A “legitimate governmental purpose” exists in this case. The School wants to maintain order in their events, promote genuine scholarly discourse, and maintain an aura of exclusivity. These are all well and good.

But there is no rational relation between excluding law students like myself and achieving those goals. Students like me are wonderful, inquisitive, and respectful. Therefore, a blanket ban on all students is grossly overinclusive. Were the restriction limited to law students, then I would have no problem, since it is of course rational to exclude MBA students. In this case, if the means don’t fit, you must admit [law students].

I would hold that the Law School is forbidden from restricting any event to faculty only.

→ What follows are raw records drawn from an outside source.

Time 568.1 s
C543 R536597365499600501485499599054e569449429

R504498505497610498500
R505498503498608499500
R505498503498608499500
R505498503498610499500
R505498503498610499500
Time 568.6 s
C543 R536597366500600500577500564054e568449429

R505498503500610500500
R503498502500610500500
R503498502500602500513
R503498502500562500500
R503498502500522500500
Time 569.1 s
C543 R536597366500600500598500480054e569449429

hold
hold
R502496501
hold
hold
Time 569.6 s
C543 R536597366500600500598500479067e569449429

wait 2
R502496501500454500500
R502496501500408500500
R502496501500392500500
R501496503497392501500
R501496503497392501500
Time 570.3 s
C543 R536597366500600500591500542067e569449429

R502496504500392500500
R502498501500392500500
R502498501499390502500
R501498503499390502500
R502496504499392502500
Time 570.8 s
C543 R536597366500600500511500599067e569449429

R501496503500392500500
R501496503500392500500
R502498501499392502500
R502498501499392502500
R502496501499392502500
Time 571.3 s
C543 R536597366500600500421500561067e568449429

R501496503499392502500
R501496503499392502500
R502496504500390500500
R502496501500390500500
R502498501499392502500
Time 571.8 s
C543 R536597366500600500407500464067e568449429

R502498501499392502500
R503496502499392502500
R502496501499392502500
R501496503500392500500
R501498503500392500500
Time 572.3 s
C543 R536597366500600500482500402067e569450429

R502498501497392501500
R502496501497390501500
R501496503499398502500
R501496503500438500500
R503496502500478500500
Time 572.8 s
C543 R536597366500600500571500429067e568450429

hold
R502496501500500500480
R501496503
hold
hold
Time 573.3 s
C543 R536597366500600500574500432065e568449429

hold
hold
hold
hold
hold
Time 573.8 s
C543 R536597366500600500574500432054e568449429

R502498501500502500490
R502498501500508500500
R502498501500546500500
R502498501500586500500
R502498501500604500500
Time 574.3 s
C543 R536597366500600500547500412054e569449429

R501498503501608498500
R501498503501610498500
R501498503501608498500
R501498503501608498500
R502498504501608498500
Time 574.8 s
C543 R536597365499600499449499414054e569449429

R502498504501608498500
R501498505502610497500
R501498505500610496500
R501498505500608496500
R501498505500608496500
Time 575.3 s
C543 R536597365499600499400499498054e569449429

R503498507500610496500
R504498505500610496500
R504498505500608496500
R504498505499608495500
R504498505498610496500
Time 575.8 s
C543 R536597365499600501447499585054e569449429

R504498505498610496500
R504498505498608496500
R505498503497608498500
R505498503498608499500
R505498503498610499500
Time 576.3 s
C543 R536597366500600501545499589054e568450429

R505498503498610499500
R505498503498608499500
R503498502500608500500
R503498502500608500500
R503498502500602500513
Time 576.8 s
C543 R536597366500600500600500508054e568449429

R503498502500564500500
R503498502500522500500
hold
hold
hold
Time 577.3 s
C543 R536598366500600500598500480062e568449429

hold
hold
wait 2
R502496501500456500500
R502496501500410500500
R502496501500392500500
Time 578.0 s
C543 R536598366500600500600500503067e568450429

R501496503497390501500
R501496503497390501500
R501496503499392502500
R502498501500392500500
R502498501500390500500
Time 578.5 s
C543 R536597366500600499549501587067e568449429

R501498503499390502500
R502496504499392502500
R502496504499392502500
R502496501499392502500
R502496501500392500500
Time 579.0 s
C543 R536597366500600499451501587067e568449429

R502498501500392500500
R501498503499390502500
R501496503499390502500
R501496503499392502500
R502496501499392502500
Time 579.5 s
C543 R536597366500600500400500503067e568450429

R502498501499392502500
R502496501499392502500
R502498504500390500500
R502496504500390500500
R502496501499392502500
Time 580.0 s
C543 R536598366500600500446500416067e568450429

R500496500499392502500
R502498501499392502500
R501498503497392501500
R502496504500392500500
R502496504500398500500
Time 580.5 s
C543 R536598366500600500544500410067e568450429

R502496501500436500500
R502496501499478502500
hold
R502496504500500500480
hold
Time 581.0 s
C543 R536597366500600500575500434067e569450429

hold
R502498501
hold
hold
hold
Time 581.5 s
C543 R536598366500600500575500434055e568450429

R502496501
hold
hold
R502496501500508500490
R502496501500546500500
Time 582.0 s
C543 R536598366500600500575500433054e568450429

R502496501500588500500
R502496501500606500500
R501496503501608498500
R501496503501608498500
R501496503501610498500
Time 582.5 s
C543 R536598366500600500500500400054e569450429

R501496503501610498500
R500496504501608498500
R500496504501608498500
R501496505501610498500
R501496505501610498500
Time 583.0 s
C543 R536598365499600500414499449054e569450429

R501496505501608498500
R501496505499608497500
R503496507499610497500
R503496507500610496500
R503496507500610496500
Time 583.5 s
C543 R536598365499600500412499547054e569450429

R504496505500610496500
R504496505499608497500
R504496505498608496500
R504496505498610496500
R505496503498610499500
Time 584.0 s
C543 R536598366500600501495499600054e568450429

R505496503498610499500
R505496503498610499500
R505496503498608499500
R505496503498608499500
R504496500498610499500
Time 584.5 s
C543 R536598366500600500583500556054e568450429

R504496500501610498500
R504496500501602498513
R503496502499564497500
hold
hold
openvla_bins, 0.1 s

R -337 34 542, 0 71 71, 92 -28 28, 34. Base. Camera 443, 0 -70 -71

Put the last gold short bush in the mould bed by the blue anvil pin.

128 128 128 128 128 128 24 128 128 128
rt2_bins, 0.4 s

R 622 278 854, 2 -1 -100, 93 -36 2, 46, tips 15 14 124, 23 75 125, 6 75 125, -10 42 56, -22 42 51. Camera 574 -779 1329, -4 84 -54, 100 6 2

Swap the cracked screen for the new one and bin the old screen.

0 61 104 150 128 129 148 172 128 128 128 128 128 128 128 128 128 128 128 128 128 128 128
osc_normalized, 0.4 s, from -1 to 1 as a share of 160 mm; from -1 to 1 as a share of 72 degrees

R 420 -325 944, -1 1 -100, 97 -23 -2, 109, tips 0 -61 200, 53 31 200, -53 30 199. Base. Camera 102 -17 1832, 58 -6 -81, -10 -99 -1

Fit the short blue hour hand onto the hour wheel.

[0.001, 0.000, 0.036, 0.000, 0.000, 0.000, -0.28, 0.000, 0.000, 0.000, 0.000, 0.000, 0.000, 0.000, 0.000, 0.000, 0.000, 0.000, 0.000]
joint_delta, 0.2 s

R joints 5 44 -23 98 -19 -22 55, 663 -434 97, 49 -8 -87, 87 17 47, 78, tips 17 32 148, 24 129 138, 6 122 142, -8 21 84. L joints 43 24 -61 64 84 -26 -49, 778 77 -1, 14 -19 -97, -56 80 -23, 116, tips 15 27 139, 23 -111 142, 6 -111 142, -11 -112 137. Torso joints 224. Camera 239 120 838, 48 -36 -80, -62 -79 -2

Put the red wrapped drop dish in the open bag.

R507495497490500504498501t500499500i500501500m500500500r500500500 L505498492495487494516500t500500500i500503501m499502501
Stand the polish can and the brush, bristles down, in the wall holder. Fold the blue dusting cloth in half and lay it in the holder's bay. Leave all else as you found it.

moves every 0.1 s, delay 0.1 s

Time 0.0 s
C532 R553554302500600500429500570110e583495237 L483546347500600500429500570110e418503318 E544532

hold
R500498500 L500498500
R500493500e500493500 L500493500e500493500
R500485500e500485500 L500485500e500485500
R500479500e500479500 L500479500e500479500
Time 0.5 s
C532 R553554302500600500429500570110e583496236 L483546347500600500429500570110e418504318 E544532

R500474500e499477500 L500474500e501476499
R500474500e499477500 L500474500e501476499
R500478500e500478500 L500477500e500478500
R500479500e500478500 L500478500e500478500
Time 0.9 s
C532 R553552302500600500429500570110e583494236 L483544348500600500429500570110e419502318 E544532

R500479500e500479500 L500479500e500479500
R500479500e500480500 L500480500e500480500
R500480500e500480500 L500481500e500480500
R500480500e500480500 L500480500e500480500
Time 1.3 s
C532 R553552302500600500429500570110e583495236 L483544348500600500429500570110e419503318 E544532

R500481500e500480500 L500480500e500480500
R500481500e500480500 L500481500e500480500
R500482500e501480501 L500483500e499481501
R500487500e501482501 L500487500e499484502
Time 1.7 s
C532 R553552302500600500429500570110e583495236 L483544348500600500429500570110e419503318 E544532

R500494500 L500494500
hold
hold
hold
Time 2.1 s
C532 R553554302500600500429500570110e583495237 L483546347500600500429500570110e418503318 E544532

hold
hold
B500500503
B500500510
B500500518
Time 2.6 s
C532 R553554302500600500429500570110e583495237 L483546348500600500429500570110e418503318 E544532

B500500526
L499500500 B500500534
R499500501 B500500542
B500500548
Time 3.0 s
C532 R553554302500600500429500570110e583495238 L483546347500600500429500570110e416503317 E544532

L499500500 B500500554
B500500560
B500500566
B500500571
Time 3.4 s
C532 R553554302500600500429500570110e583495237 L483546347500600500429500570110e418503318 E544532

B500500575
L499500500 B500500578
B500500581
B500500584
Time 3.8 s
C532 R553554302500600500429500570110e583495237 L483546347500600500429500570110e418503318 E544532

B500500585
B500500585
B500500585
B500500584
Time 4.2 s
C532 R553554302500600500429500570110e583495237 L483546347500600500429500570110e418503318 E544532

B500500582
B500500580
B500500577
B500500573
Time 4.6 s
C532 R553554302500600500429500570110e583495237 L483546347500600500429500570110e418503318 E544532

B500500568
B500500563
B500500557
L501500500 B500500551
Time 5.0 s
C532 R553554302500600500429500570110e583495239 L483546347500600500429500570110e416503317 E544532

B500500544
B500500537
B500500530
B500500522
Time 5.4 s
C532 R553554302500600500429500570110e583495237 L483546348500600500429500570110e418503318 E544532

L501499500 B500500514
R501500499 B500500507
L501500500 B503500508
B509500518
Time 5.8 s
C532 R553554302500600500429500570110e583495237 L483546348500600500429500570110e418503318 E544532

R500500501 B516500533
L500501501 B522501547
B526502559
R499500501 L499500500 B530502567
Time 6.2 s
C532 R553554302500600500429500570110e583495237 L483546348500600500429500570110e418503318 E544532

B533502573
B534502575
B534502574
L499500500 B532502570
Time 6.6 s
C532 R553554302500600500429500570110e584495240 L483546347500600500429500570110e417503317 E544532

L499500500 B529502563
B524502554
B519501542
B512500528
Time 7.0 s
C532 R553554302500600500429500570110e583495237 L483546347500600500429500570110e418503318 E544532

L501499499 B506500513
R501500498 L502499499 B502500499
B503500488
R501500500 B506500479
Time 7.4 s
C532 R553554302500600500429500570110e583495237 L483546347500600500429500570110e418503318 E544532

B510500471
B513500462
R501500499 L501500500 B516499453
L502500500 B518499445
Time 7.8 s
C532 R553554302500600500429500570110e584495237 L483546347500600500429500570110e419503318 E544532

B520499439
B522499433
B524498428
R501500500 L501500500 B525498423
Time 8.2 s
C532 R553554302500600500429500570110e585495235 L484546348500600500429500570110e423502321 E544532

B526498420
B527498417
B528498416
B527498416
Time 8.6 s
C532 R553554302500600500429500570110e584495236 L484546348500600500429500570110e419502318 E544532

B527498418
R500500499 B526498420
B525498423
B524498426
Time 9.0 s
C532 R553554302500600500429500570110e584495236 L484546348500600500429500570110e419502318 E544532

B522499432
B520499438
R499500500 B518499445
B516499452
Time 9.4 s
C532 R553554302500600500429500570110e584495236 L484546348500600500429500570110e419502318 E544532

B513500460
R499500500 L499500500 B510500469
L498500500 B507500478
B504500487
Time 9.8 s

Therefore, I disrespectfully dissent.


Sandu, J., concurring in the judgment.

While I agree with the Court’s final judgment, I would have not granted cert initially, as I believe plaintiffs lack standing. While I agree that such a case is undeniably petty, it appears that the overwhelming majority of students truly wishing to attend faculty-only events are 1Ls and/or Law Weekly editors who lack other ideas for articles.[12]

Among this Court’s foundational principles is the maxim that 1Ls always lose.[13] It therefore follows that this Court ought not go out of its way to confer a disproportionate benefit upon such 1Ls. As for the Law Weekly editors, this Court’s greatest commitment is to The Bit™, and I can find no outcome funnier than the Law Weekly being unable to meet its article quota because this very Court would not permit it.[14]

More fundamentally, however, plaintiffs lack any personal injury beyond the general harm suffered equally by all in the Law School community receiving emails with events they will never attend.[15] Plaintiffs failed to demonstrate any imminent plans to attend such events and/or write articles about these events—a mere proposal to cover the event is like a nebulous plan to see elephants. And like those in Lujan whose passion for wildlife was insufficient to support their claim against the federal government, so too should these plaintiffs’ fleeting interest in attending faculty-only events be insufficient for this Court. ‘I don’t want to go, but I still want to be invited’ is simply not enough.


[1] Virginia v. Harvard Law Review Ass’n, 76 U.Va 6 (2023).

[2] See In re Pleats, 71 U.Va 21 (2019) (enjoining the “design, production, and marketing of pleated trousers” and ordering fashion designers to “burn any and all pleated pants in their possession”).

[3] Restatement (Second) of Torts § 821B.

[4] Id.

[5] See e.g., UVA Gym-Goers v. UVA, 74 U.Va 13 (2022) (“Access to the gym is necessary for students to make use of the memberships, memberships which they have paid for in the form of tuition.”).

[6] Id.

[7] See Hungry People v. Law School Student Orgs, 75 U.Va 12 (2022) (enjoining student organizations from “preventing food from being served the instant it is available” at events).

[8] UVA Law, Law School Speech Policy.

[9] Id. (emphasis added).

[10] See United States v. Virginia, 518 U.S. 515, 519 (1996).

[11] Hodel v. Indiana, 452 U.S. 314, 331 (1981).

[12]Additionally, no evidence was submitted to the Court on whether Faculty themselves actually wish to attend the events at issue in this case.

[13] Unless it would be funnier for them to win.

[14] See Gay Section H Law Weekly Staff v. Lake, 75 U.Va 16 (2023) (“There is nothing more vital to the exercise of justice than committing to the bit.”).

[15] Lujan v. Defenders of Wildlife, 504 U.S. 555 (1992).